Two years later and in the teeth of the coronavirus pandemic, Arrieta, then HHS’ chief information officer, was again tasked with standing up a massive data system. He had many of the same tools, but an unprecedented mission: to track the spread of Covid-19, and the response to it, from across the nation’s entire health care environment.
HHS Protect launched within five days, on April 10, 2020, and now funnels data from 200 disparate sources into a single platform, monitoring things like the number of cases nationally, the percentage of in-patient beds occupied by Covid patients, the occupancy of intensive care unit beds related to Covid, testing results and therapeutic distribution. It was the result of a range of technologies bound together, including supervised machine learning, AI, blockchain, modern encryption services, dataset indexing capabilities and geolocation mapping.
Arrieta, who stepped down as HHS CIO in September 2020 and since founded his own D.C.-area tech consulting company, Imagineer, said HHS Protect offered the agency insight into where pandemic hot spots were forming and who needed the most resources.

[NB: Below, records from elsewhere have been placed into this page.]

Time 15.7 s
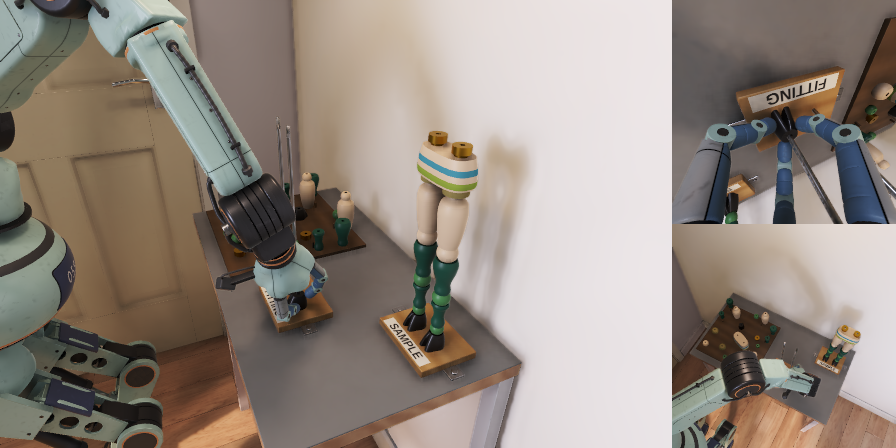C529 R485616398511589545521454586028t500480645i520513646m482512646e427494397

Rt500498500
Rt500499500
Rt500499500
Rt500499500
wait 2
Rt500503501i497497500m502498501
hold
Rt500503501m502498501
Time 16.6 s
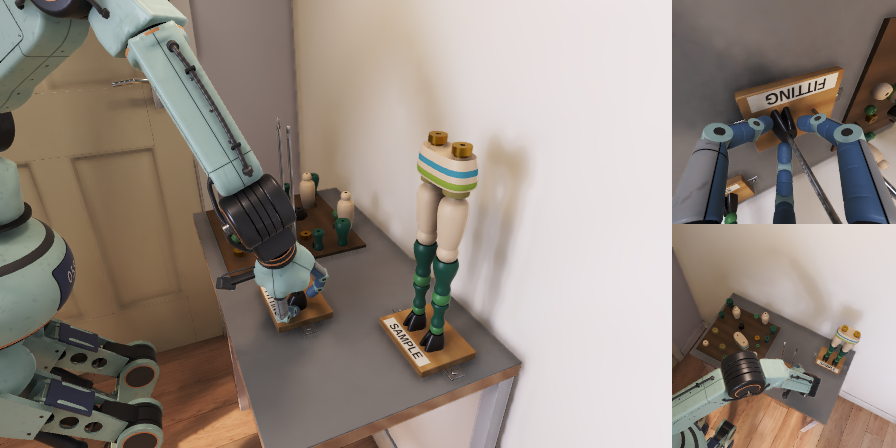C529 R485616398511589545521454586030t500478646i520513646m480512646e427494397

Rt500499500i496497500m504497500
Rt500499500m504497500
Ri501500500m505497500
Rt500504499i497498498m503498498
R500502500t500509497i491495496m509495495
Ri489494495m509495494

“We aggregated 3 billion data elements in three weeks,” he said. “By June, we started looking at supervised machine learning cases to move testing supplies. At that time, we only had 30 million tests in the United States available every month, and we started moving them into different cities within the United States based on the fact that we thought there was going to be an outbreak. You could not do that in the existing ecosystem. That added a ton of value for people.”

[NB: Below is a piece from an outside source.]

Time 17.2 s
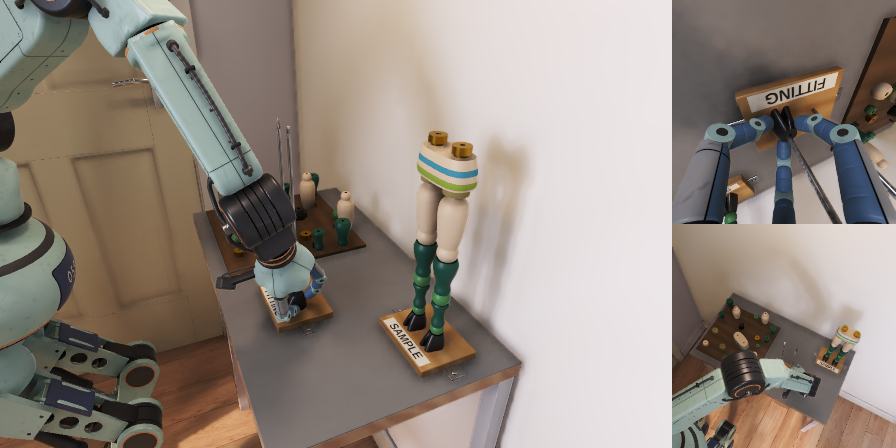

It also showed the capabilities, and value, of commercial technology in boosting federal IT networks. That includes functions like low-code or no-code software, where developers plug in functions to construct an application modularly rather than spending more time crafting custom code.
“It’s kind of opened up the aperture and shown the value that you can get out of data if you use it correctly,” Arrieta said. “I think the temperature is right. I think this is the time where health, globally, will fundamentally change.”
Such low-code software design was central to Booz Allen’s $725 million purchase of Liberty IT Solutions LLC in May. Executives of the larger contractor cited the speed in which the smaller company can deploy new software tools, as well as its contracting ties to the VA.
Combine those trends with pre-Covid efforts, such as the gradual deployment of electronic health records across the VA and Department of Defense, and another $6.5 billion in the fiscal 2022 budget request to establish the Advanced Research Projects Agency for Health (ARPA-H) within the National Institutes of Health (NIH) to focus on innovative research — and you’ve got multiple paths to a healthy federal spend and investment opportunities for contractors.
Deltek estimates that “a renewed federal focus on health and medical research, disease surveillance and public health security and innovation” will lead to a spike in federal health IT expenses, from $7.8 billion in fiscal 2020 to $9.2 billion in fiscal 2022, growing at a compound annual rate of 8.7%. That’s a hike from Deltek’s former projection, two years prior to the pandemic, that the federal health IT market would peak at $8.5 billion in 2022 before dipping.
“It is a ripe market for consolidation,” said Angie Petty, senior principal analyst for Deltek’s federal market analysis team. “We’ve seen the government try and attract smaller companies into government procurement. So we may see some of those smaller companies, once they get started, possibly snapped up by larger companies in the market.”